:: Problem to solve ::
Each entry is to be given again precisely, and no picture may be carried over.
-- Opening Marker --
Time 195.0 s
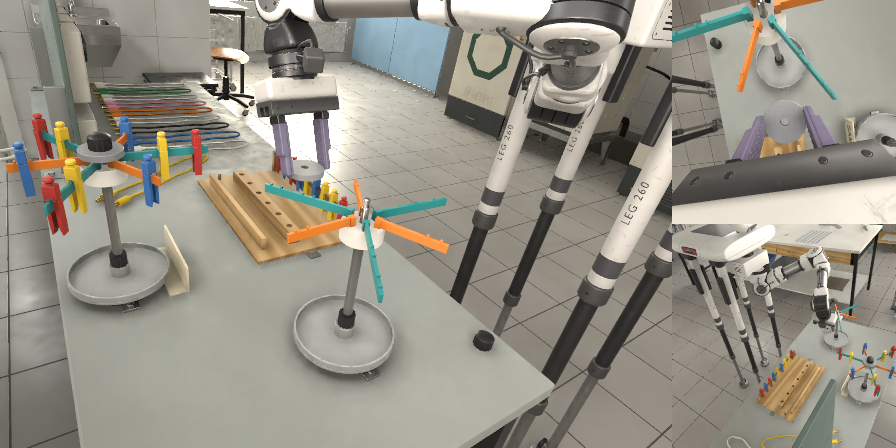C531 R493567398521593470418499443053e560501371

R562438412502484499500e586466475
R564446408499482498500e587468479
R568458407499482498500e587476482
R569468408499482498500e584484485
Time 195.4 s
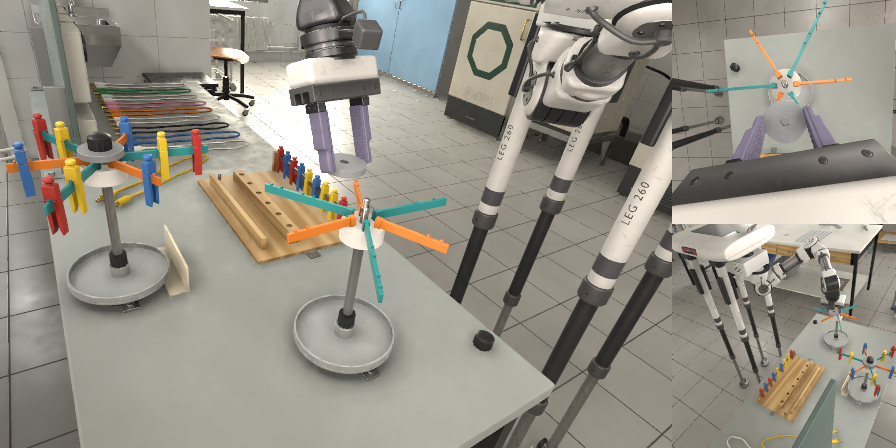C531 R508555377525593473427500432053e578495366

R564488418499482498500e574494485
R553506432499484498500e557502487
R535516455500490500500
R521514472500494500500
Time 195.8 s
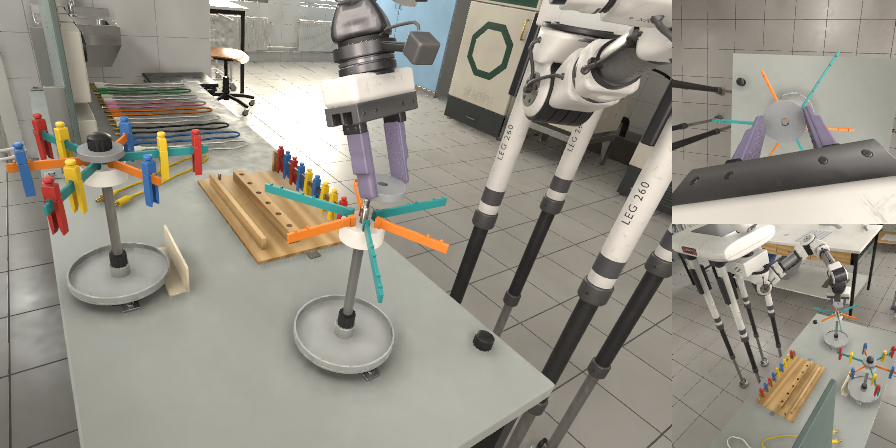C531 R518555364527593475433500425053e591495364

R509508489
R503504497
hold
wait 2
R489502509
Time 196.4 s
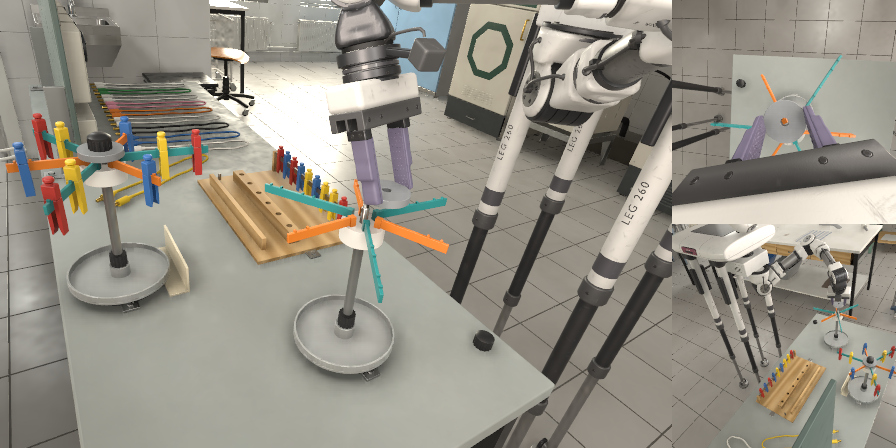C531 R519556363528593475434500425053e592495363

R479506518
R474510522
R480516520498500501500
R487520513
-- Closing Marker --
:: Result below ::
Time 195.0 s
C531 R493567398521593470418499443053e560501371

R562438412502484499500e586466475
R564446408499482498500e587468479
R568458407499482498500e587476482
R569468408499482498500e584484485
Time 195.4 s
C531 R508555377525593473427500432053e578495366

R564488418499482498500e574494485
R553506432499484498500e557502487
R535516455500490500500
R521514472500494500500
Time 195.8 s
C531 R518555364527593475433500425053e591495364

R509508489
R503504497
hold
wait 2
R489502509
Time 196.4 s
C531 R519556363528593475434500425053e592495363

R479506518
R474510522
R480516520498500501500
R487520513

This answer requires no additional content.